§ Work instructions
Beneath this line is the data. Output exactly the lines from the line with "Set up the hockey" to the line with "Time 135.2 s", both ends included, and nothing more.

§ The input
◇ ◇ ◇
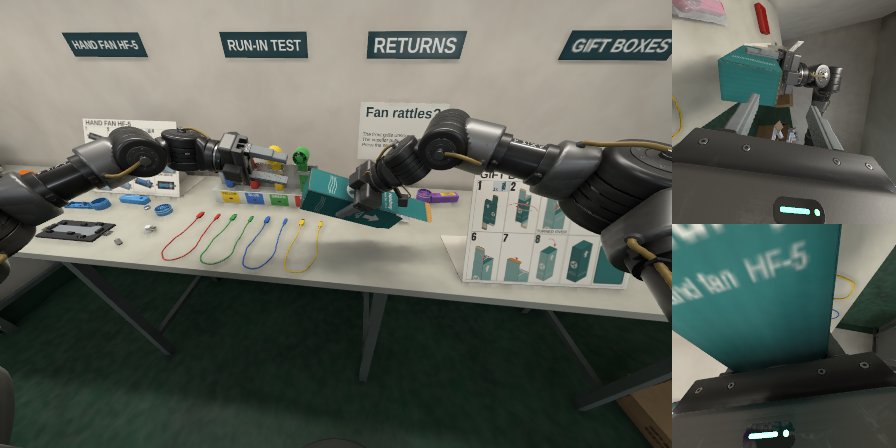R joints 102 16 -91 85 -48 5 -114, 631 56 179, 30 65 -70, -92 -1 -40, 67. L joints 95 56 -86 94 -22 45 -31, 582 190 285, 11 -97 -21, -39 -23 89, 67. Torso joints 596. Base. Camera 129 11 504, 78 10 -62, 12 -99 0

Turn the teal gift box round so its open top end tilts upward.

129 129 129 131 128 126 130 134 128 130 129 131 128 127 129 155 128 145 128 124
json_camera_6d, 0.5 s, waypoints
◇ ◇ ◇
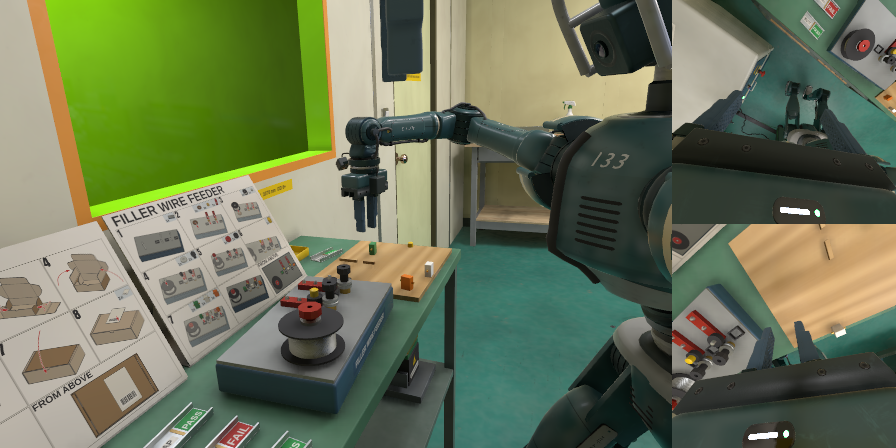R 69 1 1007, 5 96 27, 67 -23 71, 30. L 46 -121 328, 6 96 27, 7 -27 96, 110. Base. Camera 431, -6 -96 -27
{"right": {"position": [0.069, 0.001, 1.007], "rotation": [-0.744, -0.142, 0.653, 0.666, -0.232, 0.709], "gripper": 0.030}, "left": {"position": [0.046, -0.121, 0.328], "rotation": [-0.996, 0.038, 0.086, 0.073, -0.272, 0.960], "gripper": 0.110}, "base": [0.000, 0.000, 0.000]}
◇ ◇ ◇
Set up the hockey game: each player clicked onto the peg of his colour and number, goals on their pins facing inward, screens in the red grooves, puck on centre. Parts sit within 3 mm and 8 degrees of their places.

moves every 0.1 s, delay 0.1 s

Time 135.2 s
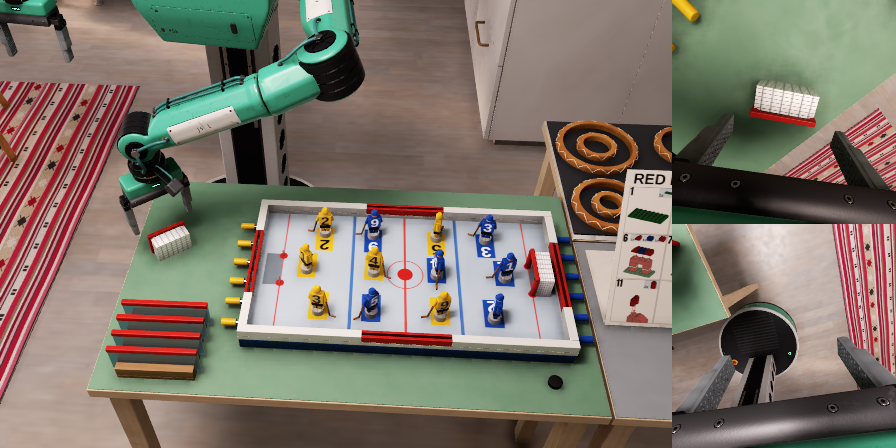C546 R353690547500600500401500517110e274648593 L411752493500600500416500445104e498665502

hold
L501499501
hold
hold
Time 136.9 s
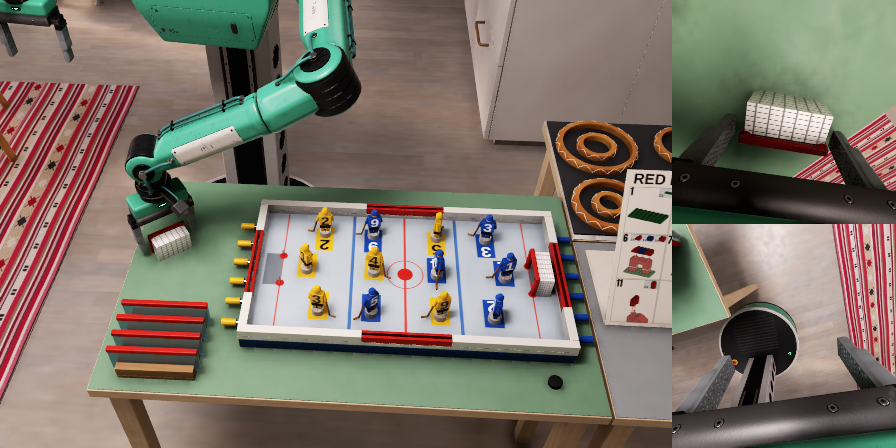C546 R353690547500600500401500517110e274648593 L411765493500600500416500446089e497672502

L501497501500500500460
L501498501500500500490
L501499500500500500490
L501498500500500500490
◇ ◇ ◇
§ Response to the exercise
Set up the hockey game: each player clicked onto the peg of his colour and number, goals on their pins facing inward, screens in the red grooves, puck on centre. Parts sit within 3 mm and 8 degrees of their places.

moves every 0.1 s, delay 0.1 s

Time 135.2 s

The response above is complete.